Judging by its title (not necessarily its cover), you will have a hint of what this book is all about. The story is about how the life of main character, Rio Jones, changed the moment her family moved across the country, to a new city that’s completely foreign to her.

Rio is the only daughter of Griffin Jones and Jahne Jones (née Jones). Her father is a reputable lawyer who spends most of his days anywhere but their home because of the very demanding nature of his job. Rio’s mother, on the other hand, is a former model. Her contemporaries were Naomi Campbell, Claudia Schiffer, and Cindy Crawford to name a few.

Rio was born with a silver spoon. She came from a well-off family, thus allowing her to study at only the finest school in town. They used to live in Manhattan, New York before moving to the West Coast. Rio had a pretty decent life back then. Never did she got into trouble with best friends, Paige and Hud. She fell into the category of losers when she was everything but cool.

All this (and more) changed when she transferred to a new school in the middle of the semester. To her disbelief, her first ever violation (and detention) happened on her first day of school.

I had the impression that this book was like the Mean Girls movie, and I was right. Although everything was expected, from the conflict to the climax to the resolution, I still finished the book. I didn’t really find anything unusual in the story, so I’m giving two stars for the effort. I guess a typical teenager would have enjoyed this more than I did.

Anna and the French Kissby Stephanie Perkins

Anna Oliphant was exiled to Paris, France by her parents (her father to be exact) with the impression that sending her to the School of America in Paris will give her better education that finishing high school in Atlanta, Georgia. Anna’s father, James Ashley, was an instant best-selling author whose novels worked around two people falling in love, and then eventually one has to die from a terminal illness. His works became movie adaptations, too, thus putting him up on the spotlight. Anna’s parents were divorced, and she has antagonized his father since God-knows-when, but she loves her mother and younger brother the most.
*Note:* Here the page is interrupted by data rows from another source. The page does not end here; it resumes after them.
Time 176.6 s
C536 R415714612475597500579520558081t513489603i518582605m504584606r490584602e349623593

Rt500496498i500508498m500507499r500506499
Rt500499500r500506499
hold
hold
Anna loathed the thought of being away from her family on school days, and she’s lived a slightly miserable life during her first few days in school. Foreign country, foreign school, and foreign language—they don’t make sense to her. Anna met her first friend, Meredith, on the day her parents had left her in the dormitory. She was bawling her eyes out when Meredith invited her to her room for a cup of hot chocolate. Since then, they have been inseparable until Étienne St. Clair came into the picture. The two got along well instantly, making them the best of friends eventually.

Now the conflict cropped up when Anna and Étienne developed feelings for each other, but the latter was still in a relationship with Ellie at that time. To make matters even worse, Étienne fell in a situation involving his mother that he completely has no control of. Not to mention his father who was beyond being helpful with the condition their family are suffering from. Anna, on the other hand, fell out of friendship with her long-time best friend, Bridge, who accidentally fell in love with Toph, the guy Anna had feelings for.

Okay, so what do I feel about this story? I honestly think it’s a refreshing read. I didn’t imagine I’d actually like its plot at all. It may be sound so common to most people, but it turned out otherwise when I’ve finished the book. I particularly liked how the author was able to pull of the transition from one scene to another without even getting lost. I oftentimes feel that way in most stories, so props to Stephanie Perkins on that note.

I don’t know one person who would not want to go to Paris, and experience first-hand the magnificence and the rich culture of The City of Lights. It’s amazing how the author was able to take me to Paris even in her writing. I did feel like I was in Anna’s shoes, touring around the city of France, talking in their native tongue. I would have told you more about this book, but I’d say this is a fun, light-read that will leave you gushing like a teenager towards the end. Not only did Anna’s experiences in Paris taught her independence, she also learned that home is where the heart is. You may want to take my cue because I’m putting this book in my favorites shelf.